After an evaluation, GNOME has moved from Bugzilla to GitLab. Learn more about GitLab.
No new issues can be reported in GNOME Bugzilla anymore.
To report an issue in a GNOME project, go to GNOME GitLab.
Do not go to GNOME Gitlab for: Bluefish, Doxygen, GnuCash, GStreamer, java-gnome, LDTP, NetworkManager, Tomboy.
Bug 757248 - use DNS for deciding auto-search
use DNS for deciding auto-search
Status: RESOLVED OBSOLETE
Product: epiphany
Classification: Core
Component: General
3.27.x
Other Linux
: Normal normal
: ---
Assigned To: Epiphany Maintainers
Epiphany Maintainers
: 741294 771990 (view as bug list)
Depends on:
Blocks:
 
 
Reported: 2015-10-28 11:35 UTC by kapouer
Modified: 2018-08-03 20:41 UTC
See Also:
GNOME target: ---
GNOME version: ---


Attachments
Add check for dns name resolution (1.65 KB, patch)
2018-02-10 22:18 UTC, Jan-Michael Brummer
needs-work Details | Review

Description kapouer 2015-10-28 11:35:51 UTC
The official list is there
http://data.iana.org/TLD/tlds-alpha-by-domain.txt

and could be used by epiphany to decide wether to prepend http
before or to search for it.

This is related to
https://bugzilla.gnome.org/show_bug.cgi?id=681022
Comment 1 Michael Catanzaro 2015-10-28 14:52:06 UTC
OK, I have no better solution.

There are multiple other bugs about this, but I can't immediately find them.
Comment 2 Michael Catanzaro 2016-08-08 21:10:37 UTC
Looks like we already use something similar, via soup_ltd_domain_is_public_suffix:

https://publicsuffix.org/

It's maintained in libsoup, where it hasn't been updated in three years:

https://git.gnome.org/browse/libsoup/tree/data/effective_tld_names.dat

It carries an explicit warning that it's wrong to use it to decide whether to auto-search:

"""Some people use the PSL to determine what is a valid domain name and what isn't. This is dangerous, particularly in these days where new gTLDs are arriving at a rapid pace, if your software does not regularly receive PSL updates, because it will erroneously think new gTLDs are not valid. The DNS is the proper source for this information. If you must use it for this purpose, please do not bake static copies of the PSL into your software with no update mechanism."""

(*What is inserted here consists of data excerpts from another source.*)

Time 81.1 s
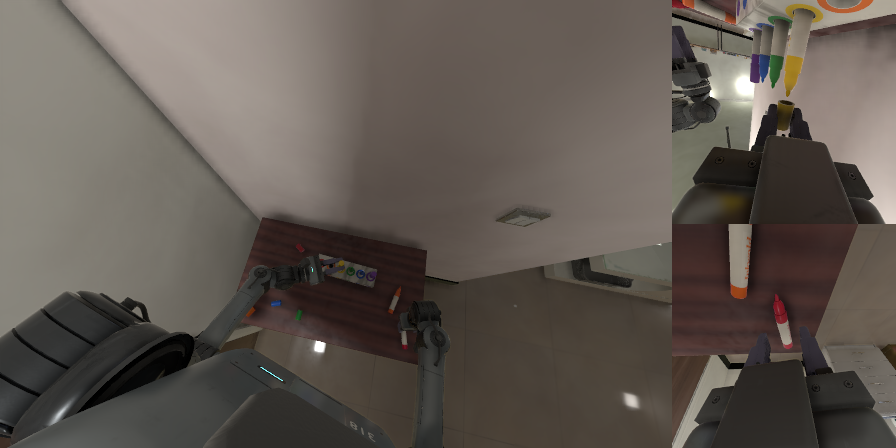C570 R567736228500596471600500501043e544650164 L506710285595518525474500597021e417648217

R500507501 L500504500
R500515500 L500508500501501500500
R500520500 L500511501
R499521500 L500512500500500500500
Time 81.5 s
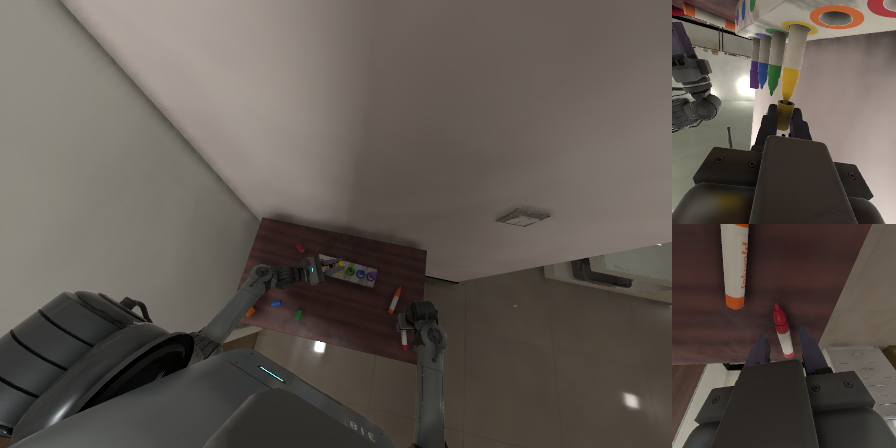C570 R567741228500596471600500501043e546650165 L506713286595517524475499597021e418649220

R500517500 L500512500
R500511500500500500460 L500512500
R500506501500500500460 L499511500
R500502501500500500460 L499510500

Indeed, the list in libsoup has not been updated in three years.
Comment 3 Michael Catanzaro 2016-08-08 21:11:14 UTC
(In reply to Michael Catanzaro from comment #2)
> Looks like we already use something similar, via
> soup_ltd_domain_is_public_suffix:

Twiddled that, I mean soup_tld_domain_is_public_suffix()
Comment 4 Michael Catanzaro 2016-08-08 21:16:59 UTC
(In reply to Michael Catanzaro from comment #2)
> Indeed, the list in libsoup has not been updated in three years.

Bug #769650
Comment 5 Michael Catanzaro 2016-08-08 21:20:25 UTC
(In reply to Michael Catanzaro from comment #2)
> The DNS is the proper source for this information.

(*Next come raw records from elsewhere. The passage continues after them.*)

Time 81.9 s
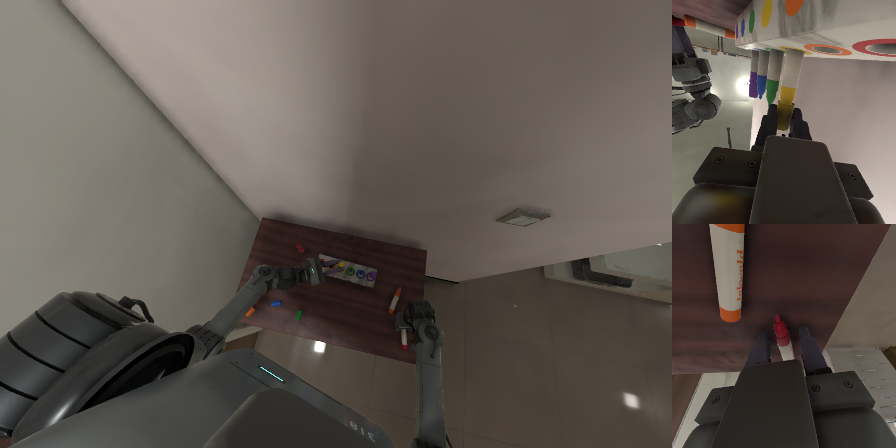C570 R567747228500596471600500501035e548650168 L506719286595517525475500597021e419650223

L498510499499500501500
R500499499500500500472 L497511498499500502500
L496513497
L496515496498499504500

You know, this should have been really blindingly obvious... but I didn't think of that.
Comment 6 Michael Catanzaro 2016-09-26 17:29:32 UTC
*** Bug 771990 has been marked as a duplicate of this bug. ***
Comment 7 Jan-Michael Brummer 2018-02-10 22:18:33 UTC
Created attachment 368225 [details] [review]
Add check for dns name resolution

Patch adds dns name resolution check.
Comment 8 Michael Catanzaro 2018-02-11 19:40:58 UTC
*** Bug 741294 has been marked as a duplicate of this bug. ***
Comment 9 Michael Catanzaro 2018-02-11 21:02:55 UTC
Review of attachment 368225 [details] [review]:

::: embed/ephy-embed-utils.c
@@ +207,3 @@
+  resolver = g_resolver_get_default ();
+
+  list = g_resolver_lookup_by_name (resolver, address, NULL, NULL);

We can't hang the UI process to do a DNS lookup. This needs to use g_resolver_lookup_by_name_async.

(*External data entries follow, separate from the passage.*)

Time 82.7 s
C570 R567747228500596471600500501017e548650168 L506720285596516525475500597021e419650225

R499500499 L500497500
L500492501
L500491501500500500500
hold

And that's going to complicate everything, because then we need to turn ephy_embed_utils_address_is_valid into an asynchronous function. That will make it much harder to call. Fortunately, it's only used in one place: ephy_embed_utils_normalize_or_autosearch_address. But then we have to turn that into an async function, and it's used in a couple more places (ephy-location-controller.c, ephy-notebook.c, ephy-web-view-test.c.) This might take some effort to get right.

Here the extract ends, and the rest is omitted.